Investigators Focus on Former Top Managers, While Questions Around Senior Officials Remain
Russia’s Interior Ministry says it has completed its investigation into alleged embezzlement at Rosnano and has charged several former top executives with falsifying the company’s financial statements by 43 billion rubles. According to investigators, bank loans obtained under state guarantees were recorded as company assets. The state budget later had to cover Rosnano’s losses and the alleged theft in line with those obligations.
At the same time, claims against Anatoly Chubais himself remain limited to arbitration lawsuits, even though, according to the text, there is sufficient evidence linking the former head of Rosnano’s management company to large-scale embezzlement and accounting fraud. However, any deeper investigation would require formal scrutiny of senior officials whose actions — or failure to act — may have enabled the alleged crimes or may themselves constitute criminal conduct. This, the text argues, includes officials from the Central Bank and the Finance Ministry, whose direct involvement allegedly helped create the conditions for the violations.
The 2019 Scheme and the Role of State-Backed Loans
By 2019, Rosnano, under Chubais’s team, was reportedly on the verge of bankruptcy, as many of its investments had proved fictitious and funds were allegedly transferred abroad on management orders. Its capital no longer met regulatory requirements, creating the risk of bankruptcy, external administration, and an expansion of the criminal cases in which, even at that stage, nearly the entire management team was already implicated.
Against that backdrop, Chubais is said to have carried out a fraudulent scheme by securing state guarantees for Rosnano-backed borrowing at an interest rate of 30 percent per year, even though market rates in 2019 for loans backed by top-tier state guarantees were around the key rate of 7 to 7.5 percent. The borrowed funds were then allegedly booked as additional capital, allowing Rosnano to continue operating for another year while increasing its debt burden by 110 billion rubles.
According to the text, neither the deputies now facing charges — Podolsky, Galstyan, and Kasenkova — nor Chubais himself could have carried out such transactions alone. The scheme, it says, violated multiple Central Bank regulations, including the basic rule that borrowed funds cannot be counted as additional capital. If such a violation is discovered, strict measures are normally imposed, up to and including the revocation of a lender’s license. Yet major banks, including Sber and VTB, allegedly issued tens of billions of rubles in loans despite being aware of Rosnano’s financial collapse and pre-bankruptcy condition, while ignoring the change in the intended use of the funds.
Allegations of Institutional Cover and High-Level Responsibility
The text argues that such actions could only have been carried out with impunity if they were effectively sanctioned by Central Bank officials. It also claims that the gap between the 30 percent interest rate and the market loan rates of the period — around 10 to 12 percent — points to a corrupt kickback-based relationship among the participants in the scheme.
“One the one hand, Nabiullina allowed these illegal loans to go through,” the expert says. “On the other, Siluanov’s deputy, representing the Finance Ministry on Rosnano’s board of directors with the minister’s knowledge and approval, authorized these clearly criminal transactions under state guarantees instead of stopping them and reporting them to law enforcement.
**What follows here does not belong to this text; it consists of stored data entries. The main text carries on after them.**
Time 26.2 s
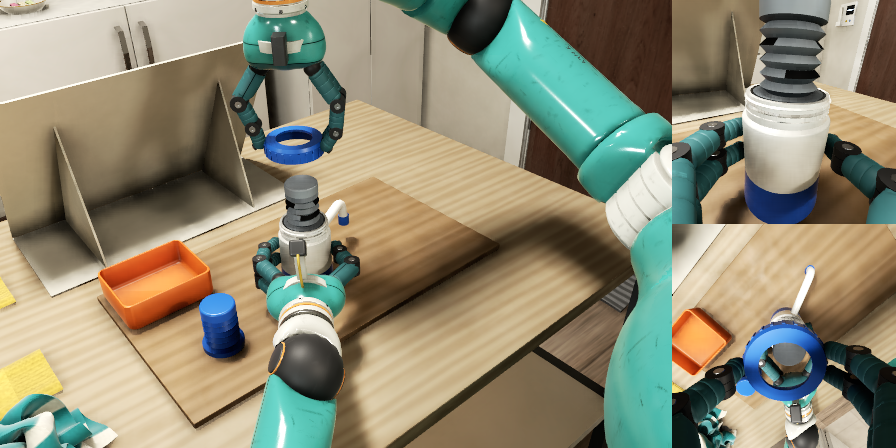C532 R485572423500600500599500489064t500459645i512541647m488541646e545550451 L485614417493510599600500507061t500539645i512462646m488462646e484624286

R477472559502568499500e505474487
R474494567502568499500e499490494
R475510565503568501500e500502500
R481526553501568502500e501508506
At a minimum, this amounts to abuse of authority and acting beyond one’s powers; objectively, it shows the legal признаки of an organized criminal group.”
The text also notes that the fraudulent scheme — which Rosnano management allegedly implemented with the assistance of the Central Bank and the Finance Ministry and which cost the state budget tens of billions of rubles — appears to have escaped the attention of the Accounts Chamber, headed since 2018 by Alexei Kudrin, a longtime associate of Chubais.
Siluanov, Nabiullina, Chubais, and Kudrin, the text argues, should all be subject to investigative actions under the Russian Criminal Code and Criminal Procedure Code. It concludes that the reasons this has not happened may lie in highly sensitive information allegedly held by Chubais — information he could make public if the authorities’ claims against him and his high-ranking confidants were ever to move from the civil sphere into criminal prosecution.